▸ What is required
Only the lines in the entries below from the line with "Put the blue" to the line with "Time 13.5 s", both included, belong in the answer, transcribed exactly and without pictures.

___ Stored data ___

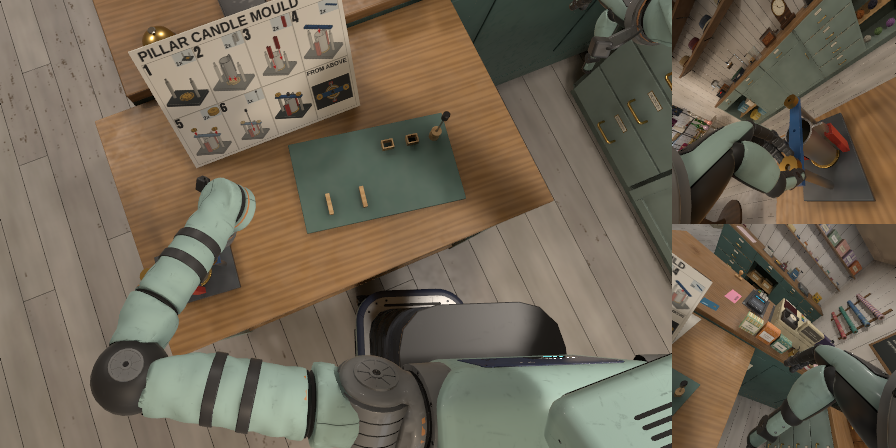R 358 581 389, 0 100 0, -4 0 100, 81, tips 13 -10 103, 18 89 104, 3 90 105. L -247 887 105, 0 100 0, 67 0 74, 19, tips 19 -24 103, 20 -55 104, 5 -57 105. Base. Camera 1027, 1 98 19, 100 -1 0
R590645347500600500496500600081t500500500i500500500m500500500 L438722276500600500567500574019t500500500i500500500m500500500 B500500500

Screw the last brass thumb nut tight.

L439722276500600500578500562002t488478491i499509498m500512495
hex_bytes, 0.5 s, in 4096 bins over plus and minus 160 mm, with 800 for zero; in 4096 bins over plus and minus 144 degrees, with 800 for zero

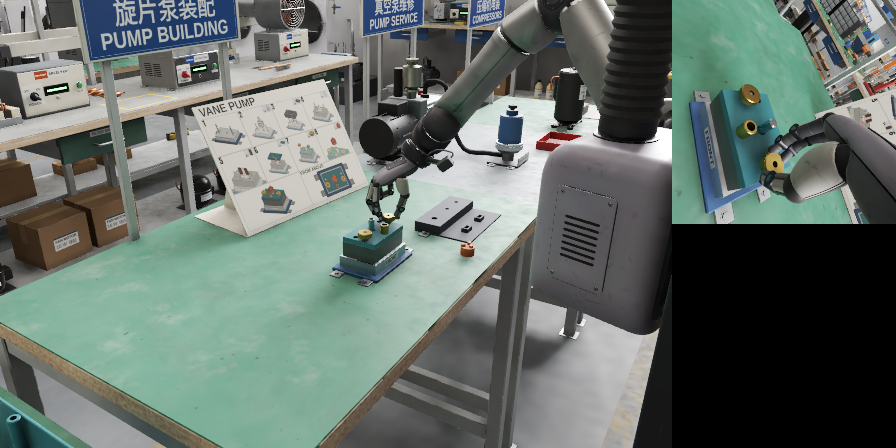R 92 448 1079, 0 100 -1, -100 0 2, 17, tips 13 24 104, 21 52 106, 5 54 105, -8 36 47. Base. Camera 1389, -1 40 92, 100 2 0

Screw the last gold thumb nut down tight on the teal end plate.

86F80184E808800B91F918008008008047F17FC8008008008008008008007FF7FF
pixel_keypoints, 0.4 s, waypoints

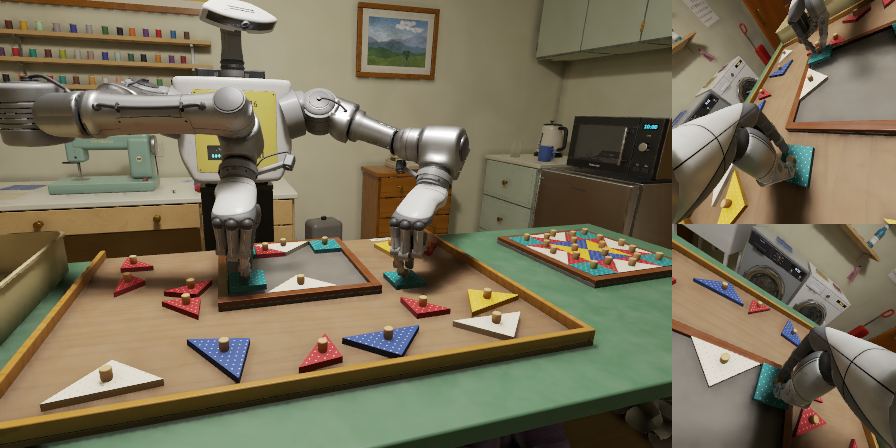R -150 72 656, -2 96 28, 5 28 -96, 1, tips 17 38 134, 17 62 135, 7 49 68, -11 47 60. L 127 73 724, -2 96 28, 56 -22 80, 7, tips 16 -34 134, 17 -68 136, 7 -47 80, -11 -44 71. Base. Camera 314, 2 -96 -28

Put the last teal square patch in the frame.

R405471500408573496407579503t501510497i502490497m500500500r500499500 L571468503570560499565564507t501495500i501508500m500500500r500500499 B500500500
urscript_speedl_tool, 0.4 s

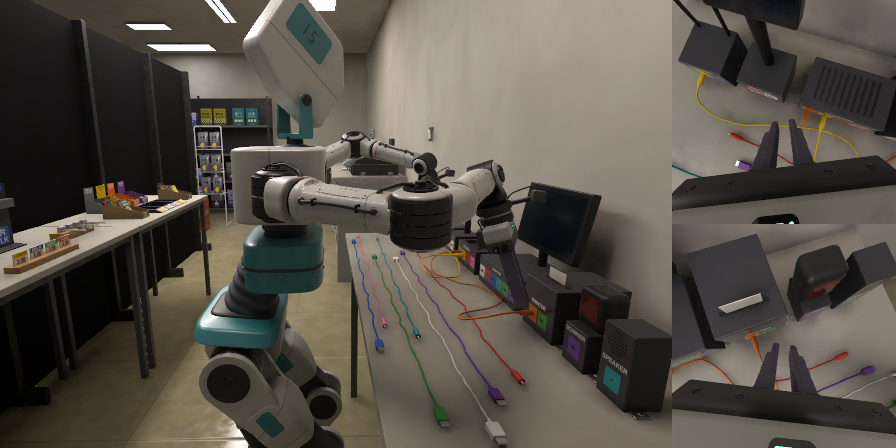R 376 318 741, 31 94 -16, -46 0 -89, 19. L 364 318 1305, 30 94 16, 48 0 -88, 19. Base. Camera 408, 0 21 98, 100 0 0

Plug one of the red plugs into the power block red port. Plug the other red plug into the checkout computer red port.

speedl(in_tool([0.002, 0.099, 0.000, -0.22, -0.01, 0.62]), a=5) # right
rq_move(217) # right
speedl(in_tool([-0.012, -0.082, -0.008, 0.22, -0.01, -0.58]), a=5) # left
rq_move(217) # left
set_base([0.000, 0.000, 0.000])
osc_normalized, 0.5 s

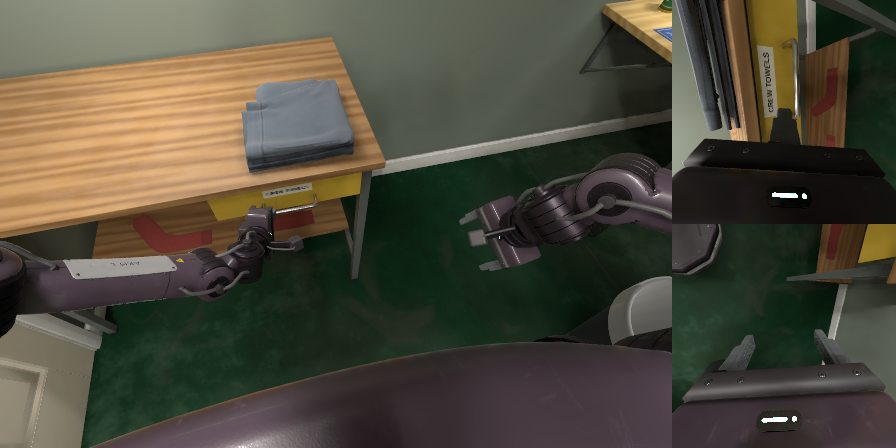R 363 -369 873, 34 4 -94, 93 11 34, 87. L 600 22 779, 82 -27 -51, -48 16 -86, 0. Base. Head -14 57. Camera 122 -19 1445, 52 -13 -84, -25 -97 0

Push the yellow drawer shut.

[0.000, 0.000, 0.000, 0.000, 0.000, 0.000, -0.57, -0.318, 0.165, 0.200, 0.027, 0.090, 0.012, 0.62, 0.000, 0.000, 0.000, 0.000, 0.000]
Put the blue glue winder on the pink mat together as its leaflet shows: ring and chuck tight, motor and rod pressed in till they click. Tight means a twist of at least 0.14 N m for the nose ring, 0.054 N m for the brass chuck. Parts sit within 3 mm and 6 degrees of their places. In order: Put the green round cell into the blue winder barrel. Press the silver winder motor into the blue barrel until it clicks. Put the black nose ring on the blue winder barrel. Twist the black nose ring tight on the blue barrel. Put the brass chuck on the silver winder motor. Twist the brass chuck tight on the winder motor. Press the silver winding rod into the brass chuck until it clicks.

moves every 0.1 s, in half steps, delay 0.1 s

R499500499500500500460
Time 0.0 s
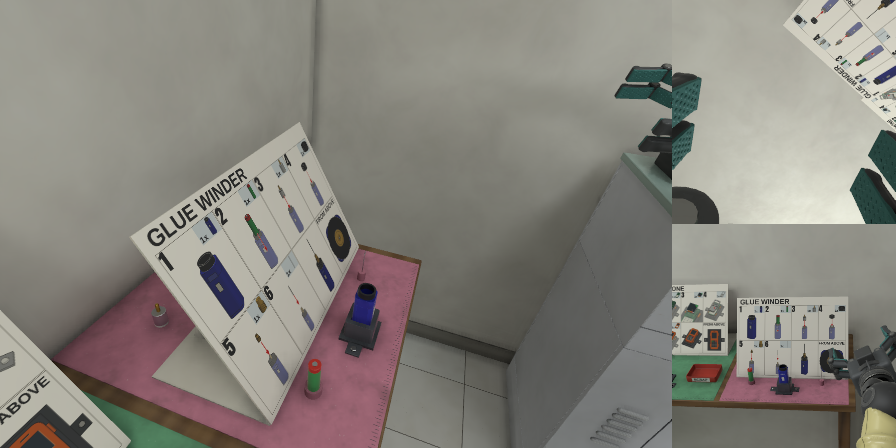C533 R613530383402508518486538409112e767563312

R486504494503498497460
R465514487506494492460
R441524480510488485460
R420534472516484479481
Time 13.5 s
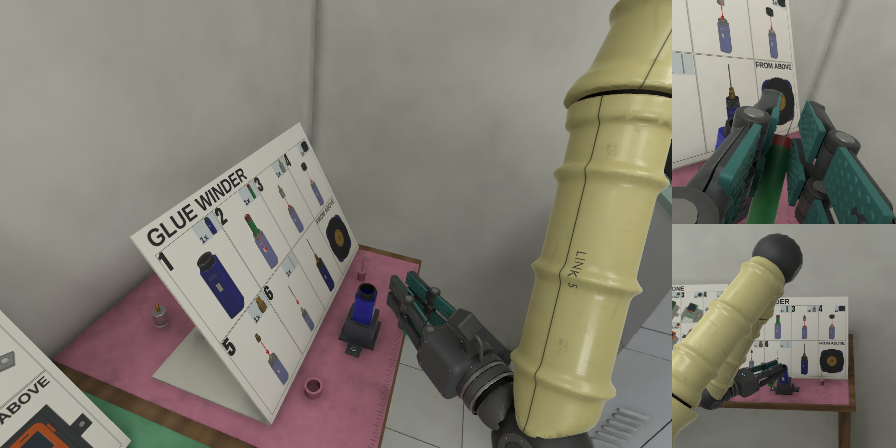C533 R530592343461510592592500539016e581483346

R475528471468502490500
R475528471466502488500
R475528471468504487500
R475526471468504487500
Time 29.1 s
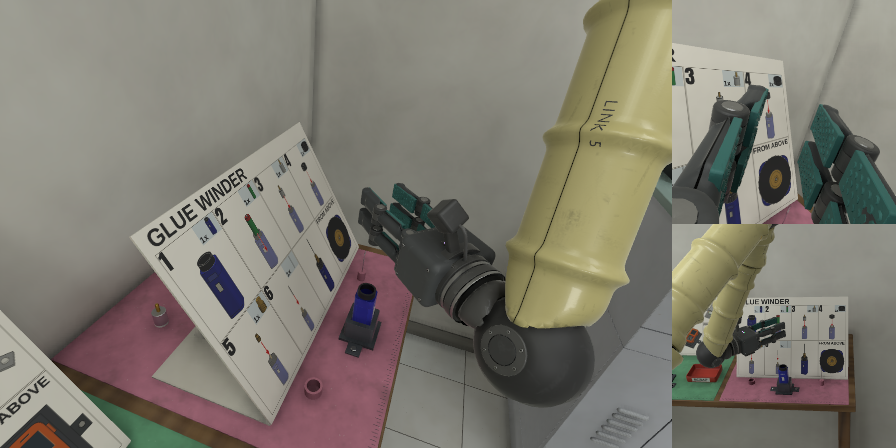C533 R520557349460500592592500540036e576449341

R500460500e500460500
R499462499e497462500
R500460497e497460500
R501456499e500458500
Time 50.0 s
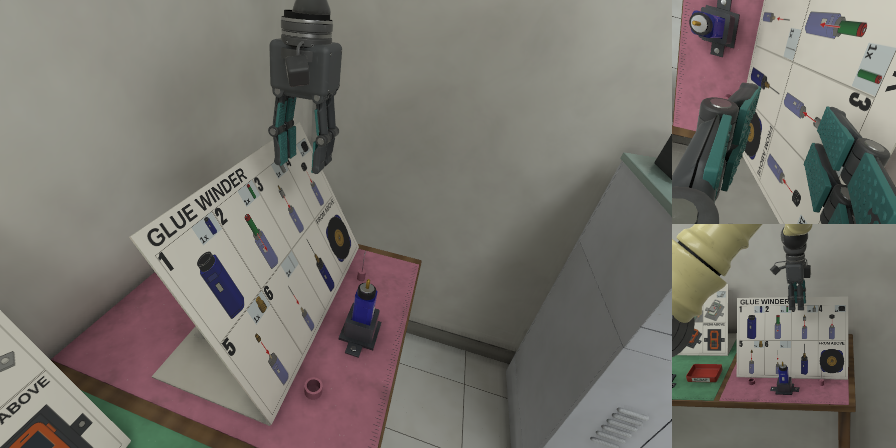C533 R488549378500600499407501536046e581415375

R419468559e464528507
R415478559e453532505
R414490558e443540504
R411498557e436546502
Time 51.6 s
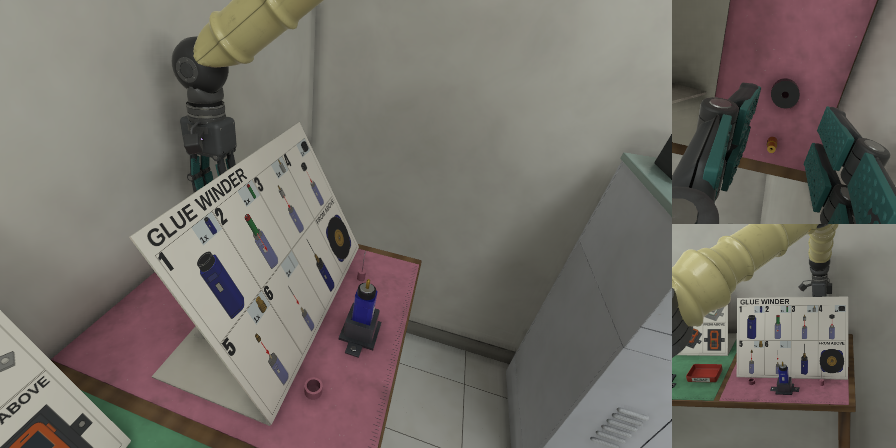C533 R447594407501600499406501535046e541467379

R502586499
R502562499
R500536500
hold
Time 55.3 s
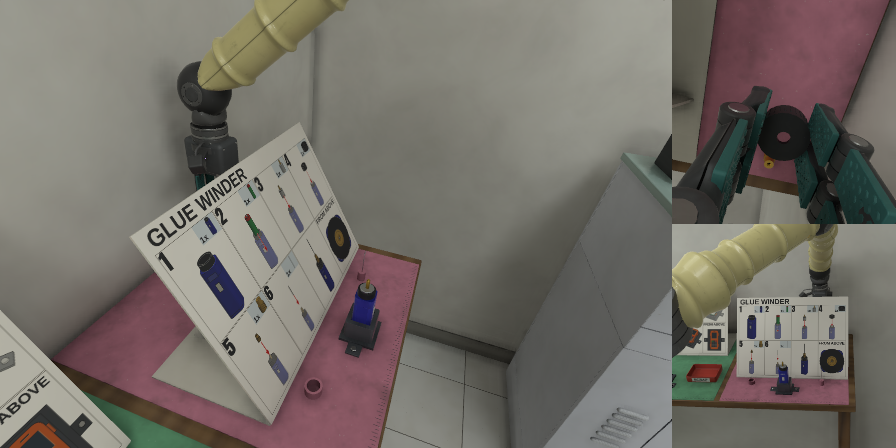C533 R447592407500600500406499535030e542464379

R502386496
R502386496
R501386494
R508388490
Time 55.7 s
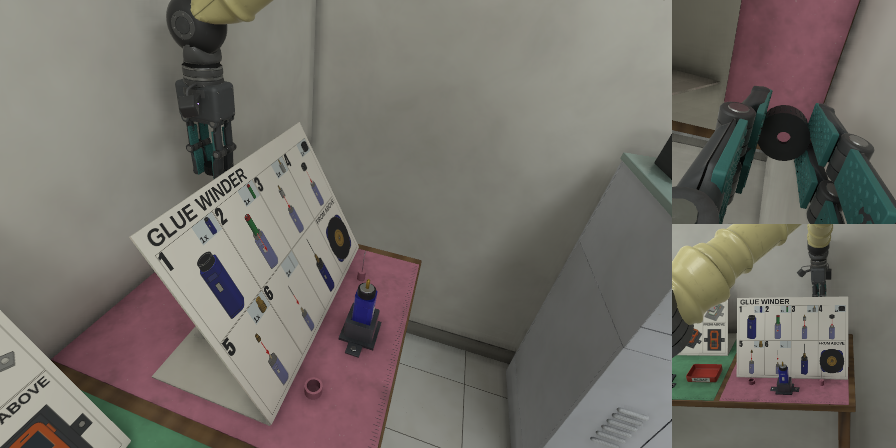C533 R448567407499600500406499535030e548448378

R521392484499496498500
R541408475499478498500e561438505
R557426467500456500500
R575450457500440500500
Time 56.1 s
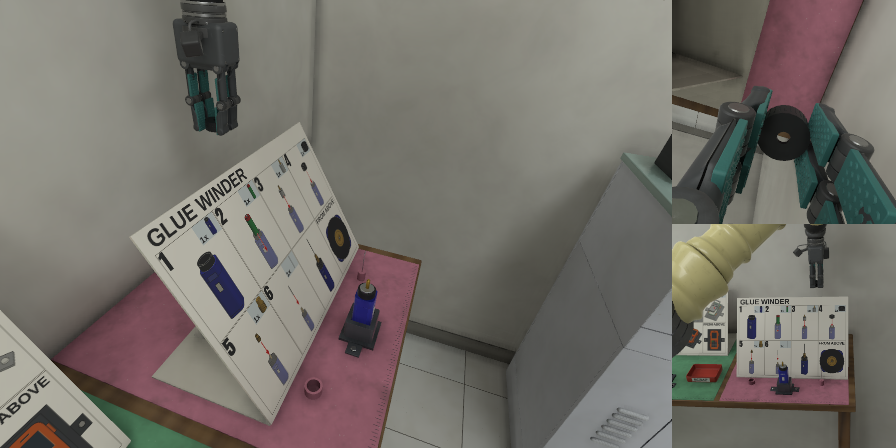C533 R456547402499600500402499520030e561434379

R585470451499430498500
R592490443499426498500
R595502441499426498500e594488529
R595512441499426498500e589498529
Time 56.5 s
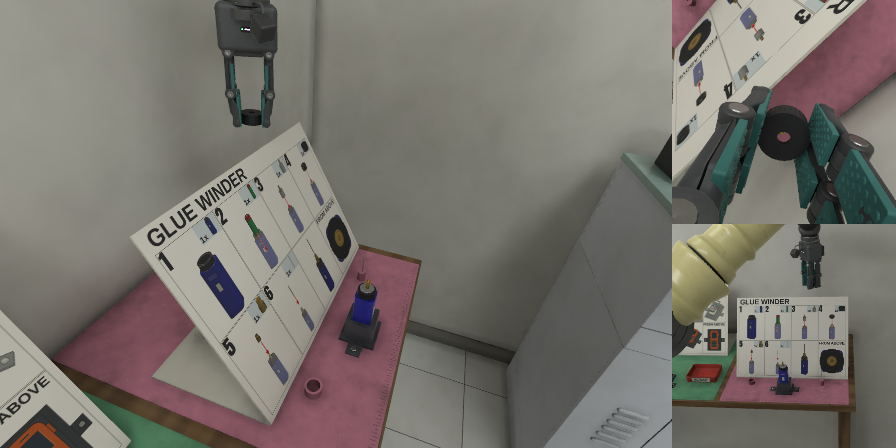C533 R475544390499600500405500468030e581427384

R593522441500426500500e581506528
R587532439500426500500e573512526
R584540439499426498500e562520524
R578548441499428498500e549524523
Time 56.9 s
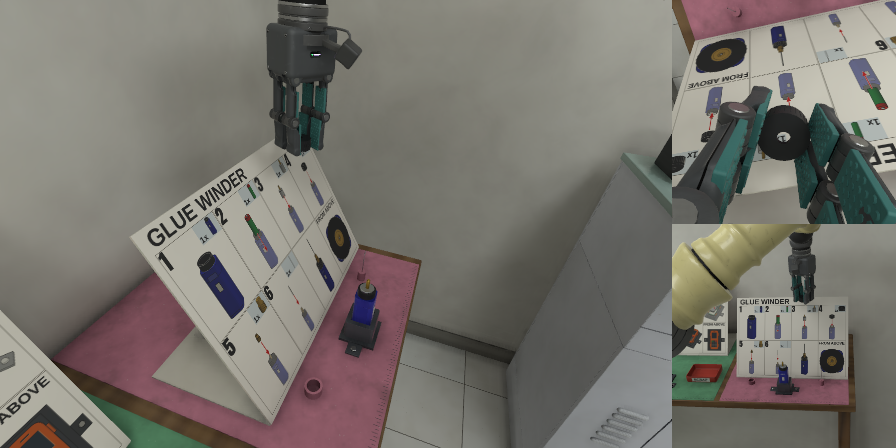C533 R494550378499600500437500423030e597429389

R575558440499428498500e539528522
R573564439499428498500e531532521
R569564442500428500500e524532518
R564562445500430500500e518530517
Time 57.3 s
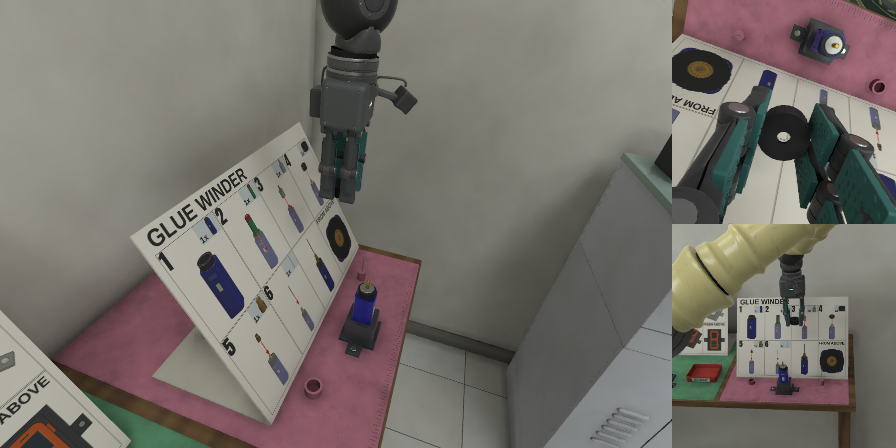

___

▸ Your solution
Put the blue glue winder on the pink mat together as its leaflet shows: ring and chuck tight, motor and rod pressed in till they click. Tight means a twist of at least 0.14 N m for the nose ring, 0.054 N m for the brass chuck. Parts sit within 3 mm and 6 degrees of their places. In order: Put the green round cell into the blue winder barrel. Press the silver winder motor into the blue barrel until it clicks. Put the black nose ring on the blue winder barrel. Twist the black nose ring tight on the blue barrel. Put the brass chuck on the silver winder motor. Twist the brass chuck tight on the winder motor. Press the silver winding rod into the brass chuck until it clicks.

moves every 0.1 s, in half steps, delay 0.1 s

R499500499500500500460
Time 0.0 s
C533 R613530383402508518486538409112e767563312

R486504494503498497460
R465514487506494492460
R441524480510488485460
R420534472516484479481
Time 13.5 s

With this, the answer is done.